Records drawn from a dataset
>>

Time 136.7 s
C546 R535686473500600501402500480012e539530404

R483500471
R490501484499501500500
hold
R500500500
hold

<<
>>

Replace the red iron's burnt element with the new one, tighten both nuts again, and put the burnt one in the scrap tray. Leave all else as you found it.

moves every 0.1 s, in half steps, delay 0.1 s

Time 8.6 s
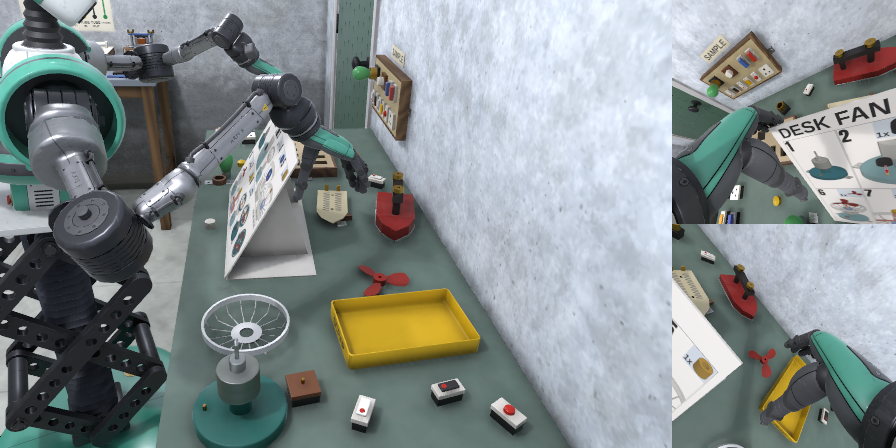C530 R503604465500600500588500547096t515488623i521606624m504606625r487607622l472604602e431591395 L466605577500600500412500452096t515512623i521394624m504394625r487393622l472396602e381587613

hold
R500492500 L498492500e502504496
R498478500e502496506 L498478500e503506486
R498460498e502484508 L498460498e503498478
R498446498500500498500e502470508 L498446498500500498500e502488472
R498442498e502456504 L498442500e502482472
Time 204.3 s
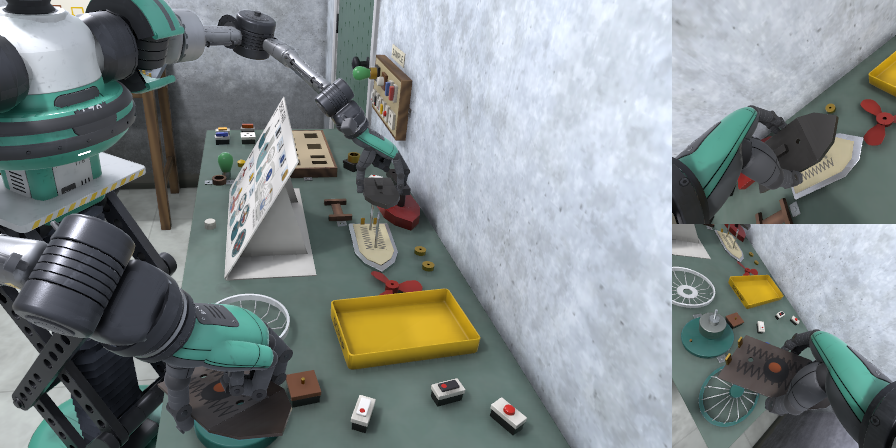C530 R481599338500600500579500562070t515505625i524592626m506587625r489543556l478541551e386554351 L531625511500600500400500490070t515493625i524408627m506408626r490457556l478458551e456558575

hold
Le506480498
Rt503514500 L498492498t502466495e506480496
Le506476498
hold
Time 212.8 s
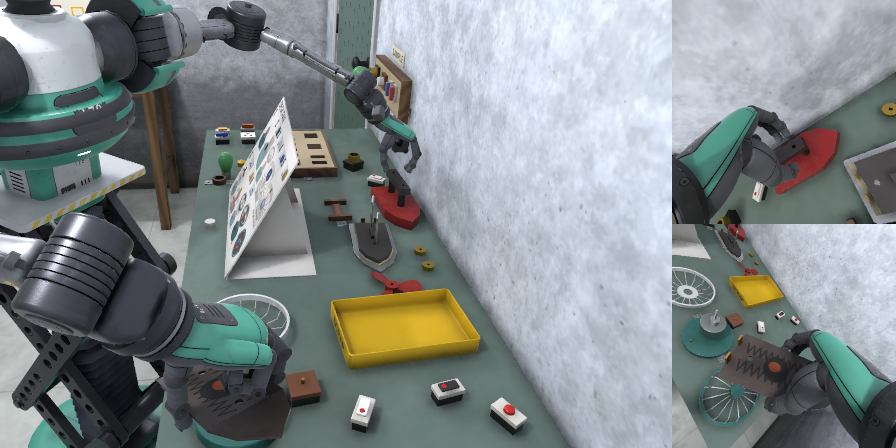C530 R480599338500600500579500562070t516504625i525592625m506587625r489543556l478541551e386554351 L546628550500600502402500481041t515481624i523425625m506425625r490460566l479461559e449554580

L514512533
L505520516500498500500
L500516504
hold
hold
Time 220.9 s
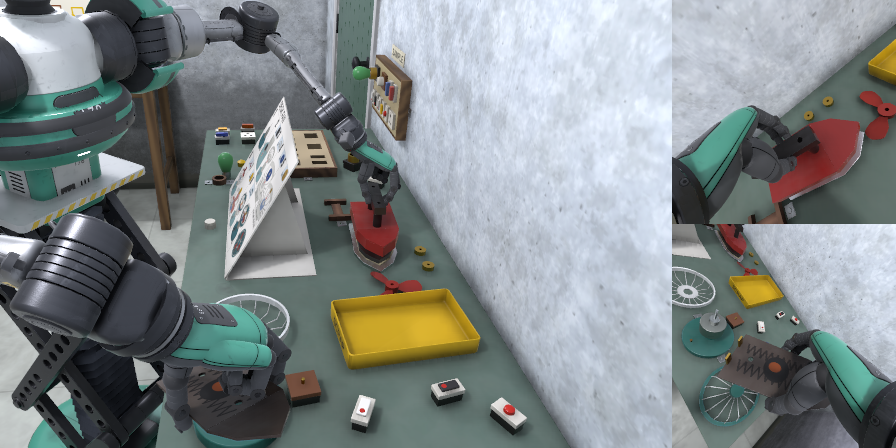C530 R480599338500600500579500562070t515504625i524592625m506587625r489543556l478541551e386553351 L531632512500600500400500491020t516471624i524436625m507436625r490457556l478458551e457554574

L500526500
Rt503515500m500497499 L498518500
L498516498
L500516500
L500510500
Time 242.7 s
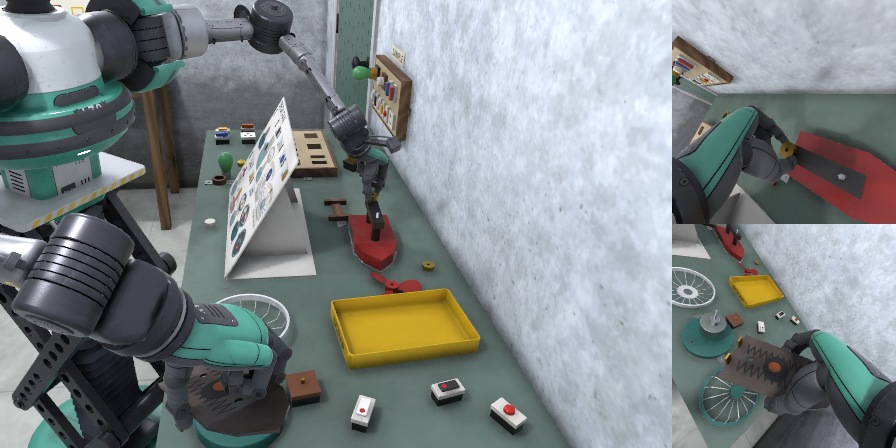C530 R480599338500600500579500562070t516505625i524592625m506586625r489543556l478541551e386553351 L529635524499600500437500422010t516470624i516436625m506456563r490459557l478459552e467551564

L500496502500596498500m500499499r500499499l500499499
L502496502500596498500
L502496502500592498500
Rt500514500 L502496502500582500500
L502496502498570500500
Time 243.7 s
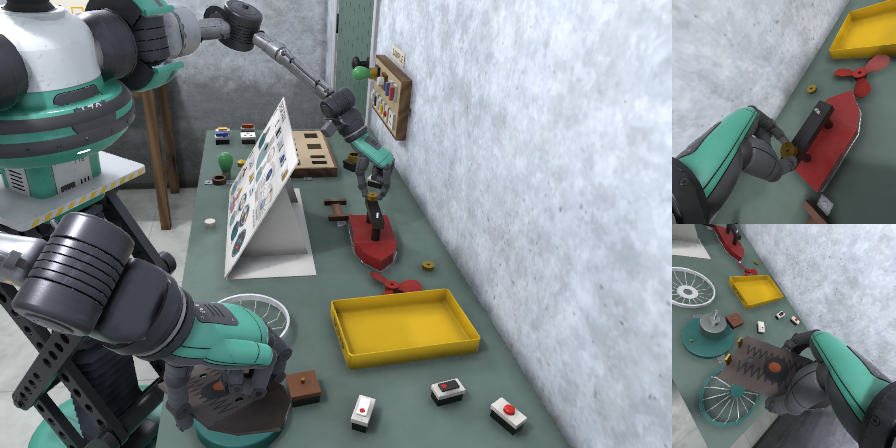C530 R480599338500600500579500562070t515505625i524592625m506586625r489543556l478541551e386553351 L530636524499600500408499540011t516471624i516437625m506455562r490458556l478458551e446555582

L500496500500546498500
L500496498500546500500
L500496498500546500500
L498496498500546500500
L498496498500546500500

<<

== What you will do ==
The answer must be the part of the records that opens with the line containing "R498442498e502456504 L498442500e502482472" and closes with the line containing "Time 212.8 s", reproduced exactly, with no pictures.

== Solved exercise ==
R498442498e502456504 L498442500e502482472
Time 204.3 s
C530 R481599338500600500579500562070t515505625i524592626m506587625r489543556l478541551e386554351 L531625511500600500400500490070t515493625i524408627m506408626r490457556l478458551e456558575

hold
Le506480498
Rt503514500 L498492498t502466495e506480496
Le506476498
hold
Time 212.8 s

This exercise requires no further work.